Why do you think that? It seems fairly clear the mass appeal of the mystery faiths was growing almost exponentially in the Mediterranean world by the mid 1st Century C.E. Christianity had the advantage among those rising faiths in having apparently most of the best minds of the times, and developing the best "tool" kit for proselytizing. Nothing is certain - at least if you don't believe in determinism - but some directions chose are much more highly likely than others.
I've been listening, lately, to
this lecture on the rise of Christianity with a Professor Kenneth Harl and one thing he makes a big deal of is that's it's NOT fairly clear that the mass appeal of mystery faiths was growing. He spends an entire lecture making clear that, in his expert opinion, what we are calling mystery cults were nothing new and existed, not just in parallel with traditional polytheistic faiths, but embedded within those traditions. The Eleusinian Mysteries, for example, are literally Archaic, older than the Classical practice of traditional Greek polytheism itself. Others, like Serapis and Isis, are much more evidence of Hellenistic syncretism than of declining traditional paganism.
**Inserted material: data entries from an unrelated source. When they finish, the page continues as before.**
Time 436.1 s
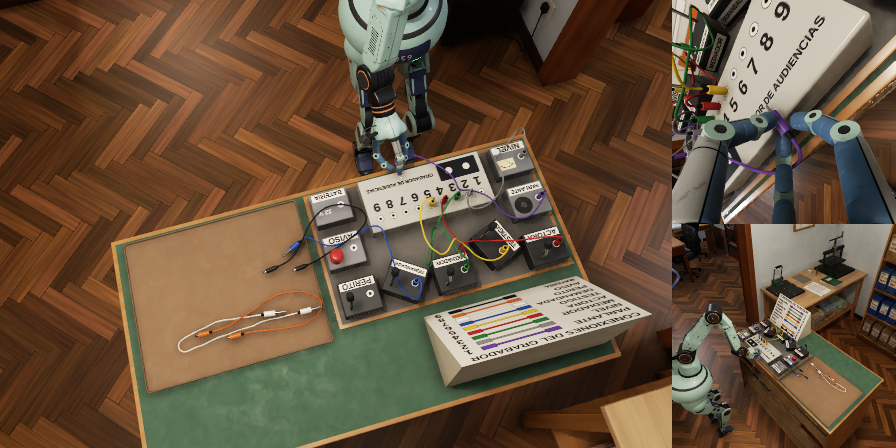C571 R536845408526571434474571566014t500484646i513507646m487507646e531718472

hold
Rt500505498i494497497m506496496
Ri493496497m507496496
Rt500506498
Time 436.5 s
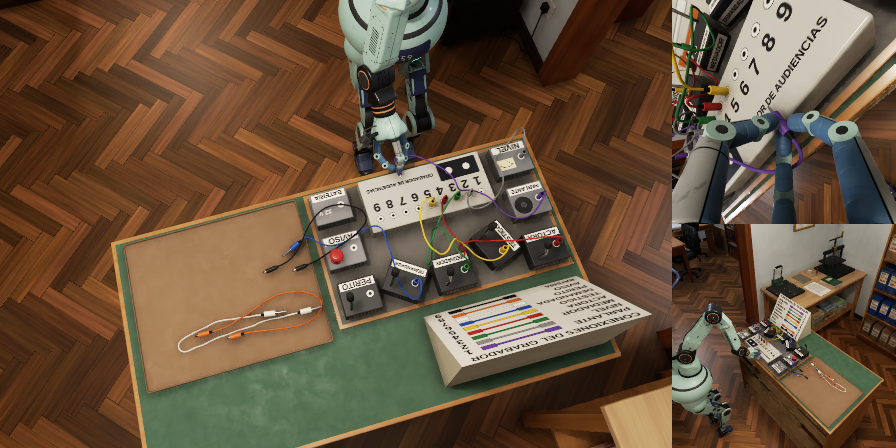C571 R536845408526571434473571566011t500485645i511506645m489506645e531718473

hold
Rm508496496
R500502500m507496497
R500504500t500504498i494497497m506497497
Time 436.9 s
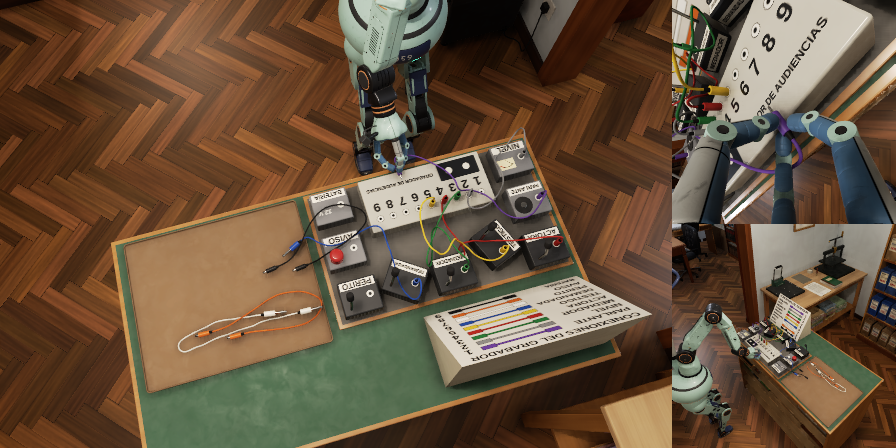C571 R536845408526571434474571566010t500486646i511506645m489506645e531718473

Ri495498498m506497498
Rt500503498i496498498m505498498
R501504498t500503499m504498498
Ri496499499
Christianity wouldn't have
gone away without Constantine's conversion, in Harl's view, but it wouldn't have necessarily risen to dominate the Greco-Roman and post-Roman European world. Traditional polytheism was vibrant and healthy well into the 2nd century and the slip in its vitality in the 3rd century and into the 4th had more to do with the general slip in Roman institutions and culture during the crisis than anything specific to the religion. There's no deep reason to suspect a recovery in the former wouldn't be accompanies by a recovery in the latter.
I am not expert enough on the subject to tell, definitively, whether Harl's views are just eccentricities, outside the mainstream of scholarship, but they present a pretty serious challenge to the picture of late Roman polytheism as anemic, desperate to be replaced by something more vital.